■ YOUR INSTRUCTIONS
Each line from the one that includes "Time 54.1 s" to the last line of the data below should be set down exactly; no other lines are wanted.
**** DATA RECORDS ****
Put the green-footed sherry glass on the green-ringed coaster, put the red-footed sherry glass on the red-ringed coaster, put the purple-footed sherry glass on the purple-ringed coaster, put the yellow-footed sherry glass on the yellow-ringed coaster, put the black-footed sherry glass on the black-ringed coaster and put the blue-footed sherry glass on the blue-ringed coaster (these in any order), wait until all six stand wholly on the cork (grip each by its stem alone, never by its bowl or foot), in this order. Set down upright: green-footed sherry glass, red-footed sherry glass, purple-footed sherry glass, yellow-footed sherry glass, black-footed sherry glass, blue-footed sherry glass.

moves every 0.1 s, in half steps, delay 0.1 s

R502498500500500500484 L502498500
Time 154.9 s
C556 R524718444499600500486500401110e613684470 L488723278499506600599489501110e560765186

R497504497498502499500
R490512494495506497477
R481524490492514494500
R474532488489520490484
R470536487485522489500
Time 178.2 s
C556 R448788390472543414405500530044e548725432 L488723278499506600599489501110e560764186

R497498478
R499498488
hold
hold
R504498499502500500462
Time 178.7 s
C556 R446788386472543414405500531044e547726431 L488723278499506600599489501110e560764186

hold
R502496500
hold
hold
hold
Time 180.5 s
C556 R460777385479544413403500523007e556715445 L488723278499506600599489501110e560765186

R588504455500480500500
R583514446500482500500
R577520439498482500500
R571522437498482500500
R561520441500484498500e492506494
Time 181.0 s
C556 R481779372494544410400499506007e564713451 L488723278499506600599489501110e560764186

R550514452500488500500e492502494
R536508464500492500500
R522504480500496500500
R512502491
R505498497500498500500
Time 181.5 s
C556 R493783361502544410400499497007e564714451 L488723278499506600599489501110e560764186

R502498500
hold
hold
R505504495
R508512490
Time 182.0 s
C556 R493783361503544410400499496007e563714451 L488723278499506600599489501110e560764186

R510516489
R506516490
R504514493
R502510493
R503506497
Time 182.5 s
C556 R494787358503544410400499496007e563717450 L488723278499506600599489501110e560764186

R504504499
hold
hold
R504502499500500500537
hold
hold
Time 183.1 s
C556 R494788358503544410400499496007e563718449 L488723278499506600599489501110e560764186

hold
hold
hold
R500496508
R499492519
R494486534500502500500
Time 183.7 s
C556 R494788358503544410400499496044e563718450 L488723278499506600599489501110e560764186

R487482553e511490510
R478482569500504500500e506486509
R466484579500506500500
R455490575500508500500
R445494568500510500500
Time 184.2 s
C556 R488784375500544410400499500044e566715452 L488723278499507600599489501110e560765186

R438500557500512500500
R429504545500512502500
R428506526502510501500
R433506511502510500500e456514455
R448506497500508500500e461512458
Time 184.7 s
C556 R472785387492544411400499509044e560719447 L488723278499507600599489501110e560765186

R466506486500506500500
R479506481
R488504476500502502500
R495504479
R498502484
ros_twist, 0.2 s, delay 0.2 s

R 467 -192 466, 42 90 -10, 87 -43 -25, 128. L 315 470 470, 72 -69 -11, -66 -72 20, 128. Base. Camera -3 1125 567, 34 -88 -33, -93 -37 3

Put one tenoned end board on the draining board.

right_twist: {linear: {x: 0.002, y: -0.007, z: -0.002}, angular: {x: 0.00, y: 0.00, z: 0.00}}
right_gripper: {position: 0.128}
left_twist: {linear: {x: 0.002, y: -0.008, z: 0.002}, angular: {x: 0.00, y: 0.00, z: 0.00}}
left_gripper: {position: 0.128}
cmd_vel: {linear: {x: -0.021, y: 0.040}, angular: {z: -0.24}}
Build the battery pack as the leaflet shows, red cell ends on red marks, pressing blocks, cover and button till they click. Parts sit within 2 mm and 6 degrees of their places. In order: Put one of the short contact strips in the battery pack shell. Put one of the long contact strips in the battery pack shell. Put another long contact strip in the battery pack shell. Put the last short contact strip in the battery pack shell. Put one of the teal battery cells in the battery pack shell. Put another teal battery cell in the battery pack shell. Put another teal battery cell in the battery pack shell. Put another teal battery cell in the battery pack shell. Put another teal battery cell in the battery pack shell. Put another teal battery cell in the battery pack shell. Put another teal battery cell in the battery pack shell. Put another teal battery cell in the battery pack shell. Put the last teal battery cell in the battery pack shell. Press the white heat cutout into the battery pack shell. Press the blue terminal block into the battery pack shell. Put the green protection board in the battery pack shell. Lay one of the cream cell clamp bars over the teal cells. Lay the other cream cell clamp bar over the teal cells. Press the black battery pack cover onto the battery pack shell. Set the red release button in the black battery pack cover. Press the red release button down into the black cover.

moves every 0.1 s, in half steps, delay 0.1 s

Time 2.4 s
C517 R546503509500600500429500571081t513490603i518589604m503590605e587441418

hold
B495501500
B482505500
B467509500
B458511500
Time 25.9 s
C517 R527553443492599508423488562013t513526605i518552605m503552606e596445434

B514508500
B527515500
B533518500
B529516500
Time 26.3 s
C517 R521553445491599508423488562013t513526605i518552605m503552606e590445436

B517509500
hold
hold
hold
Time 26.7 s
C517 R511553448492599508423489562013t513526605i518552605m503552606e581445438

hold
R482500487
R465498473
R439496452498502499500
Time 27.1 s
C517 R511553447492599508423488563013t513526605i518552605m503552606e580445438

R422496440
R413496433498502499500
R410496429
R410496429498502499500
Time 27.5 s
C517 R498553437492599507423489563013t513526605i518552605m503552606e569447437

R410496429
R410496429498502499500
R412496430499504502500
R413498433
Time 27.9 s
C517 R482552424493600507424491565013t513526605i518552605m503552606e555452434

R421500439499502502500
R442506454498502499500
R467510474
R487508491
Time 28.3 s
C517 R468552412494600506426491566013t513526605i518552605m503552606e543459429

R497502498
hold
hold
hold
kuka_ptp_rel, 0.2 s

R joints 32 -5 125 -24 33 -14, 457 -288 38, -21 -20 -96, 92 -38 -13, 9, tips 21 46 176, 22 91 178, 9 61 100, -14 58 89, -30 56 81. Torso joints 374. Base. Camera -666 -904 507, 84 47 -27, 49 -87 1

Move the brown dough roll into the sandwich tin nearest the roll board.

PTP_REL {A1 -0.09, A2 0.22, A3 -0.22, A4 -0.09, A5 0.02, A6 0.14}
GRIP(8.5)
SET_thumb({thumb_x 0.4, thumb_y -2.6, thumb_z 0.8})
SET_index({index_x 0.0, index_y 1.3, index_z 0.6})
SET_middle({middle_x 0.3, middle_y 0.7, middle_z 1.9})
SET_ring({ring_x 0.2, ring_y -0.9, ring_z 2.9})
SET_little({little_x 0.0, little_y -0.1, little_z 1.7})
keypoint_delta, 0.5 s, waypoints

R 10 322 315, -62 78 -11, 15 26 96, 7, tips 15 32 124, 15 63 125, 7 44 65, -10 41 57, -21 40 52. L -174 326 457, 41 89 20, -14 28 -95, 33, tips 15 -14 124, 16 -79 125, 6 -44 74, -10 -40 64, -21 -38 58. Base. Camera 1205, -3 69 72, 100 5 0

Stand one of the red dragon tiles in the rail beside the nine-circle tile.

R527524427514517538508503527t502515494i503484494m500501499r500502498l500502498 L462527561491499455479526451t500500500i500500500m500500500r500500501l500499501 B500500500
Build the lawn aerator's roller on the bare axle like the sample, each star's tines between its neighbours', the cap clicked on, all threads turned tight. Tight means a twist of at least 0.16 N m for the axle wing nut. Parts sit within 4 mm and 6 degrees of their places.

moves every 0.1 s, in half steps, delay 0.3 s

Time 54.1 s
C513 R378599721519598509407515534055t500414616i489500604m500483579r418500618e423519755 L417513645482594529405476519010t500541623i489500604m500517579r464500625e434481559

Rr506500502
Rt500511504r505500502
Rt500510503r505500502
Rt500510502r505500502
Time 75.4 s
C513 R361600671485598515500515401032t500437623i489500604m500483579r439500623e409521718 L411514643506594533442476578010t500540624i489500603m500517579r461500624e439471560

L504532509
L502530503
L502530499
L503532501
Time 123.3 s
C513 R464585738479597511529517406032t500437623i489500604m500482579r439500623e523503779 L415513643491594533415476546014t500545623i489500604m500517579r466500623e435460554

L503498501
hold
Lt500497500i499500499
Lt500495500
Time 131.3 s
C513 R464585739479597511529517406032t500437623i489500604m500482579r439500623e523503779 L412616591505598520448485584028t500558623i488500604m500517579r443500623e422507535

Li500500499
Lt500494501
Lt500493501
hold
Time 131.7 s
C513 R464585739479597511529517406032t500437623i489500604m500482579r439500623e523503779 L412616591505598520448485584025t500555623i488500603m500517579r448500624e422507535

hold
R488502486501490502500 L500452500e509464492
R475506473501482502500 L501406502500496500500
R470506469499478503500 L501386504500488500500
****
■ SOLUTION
Time 54.1 s
C513 R378599721519598509407515534055t500414616i489500604m500483579r418500618e423519755 L417513645482594529405476519010t500541623i489500604m500517579r464500625e434481559

Rr506500502
Rt500511504r505500502
Rt500510503r505500502
Rt500510502r505500502
Time 75.4 s
C513 R361600671485598515500515401032t500437623i489500604m500483579r439500623e409521718 L411514643506594533442476578010t500540624i489500603m500517579r461500624e439471560

L504532509
L502530503
L502530499
L503532501
Time 123.3 s
C513 R464585738479597511529517406032t500437623i489500604m500482579r439500623e523503779 L415513643491594533415476546014t500545623i489500604m500517579r466500623e435460554

L503498501
hold
Lt500497500i499500499
Lt500495500
Time 131.3 s
C513 R464585739479597511529517406032t500437623i489500604m500482579r439500623e523503779 L412616591505598520448485584028t500558623i488500604m500517579r443500623e422507535

Li500500499
Lt500494501
Lt500493501
hold
Time 131.7 s
C513 R464585739479597511529517406032t500437623i489500604m500482579r439500623e523503779 L412616591505598520448485584025t500555623i488500603m500517579r448500624e422507535

hold
R488502486501490502500 L500452500e509464492
R475506473501482502500 L501406502500496500500
R470506469499478503500 L501386504500488500500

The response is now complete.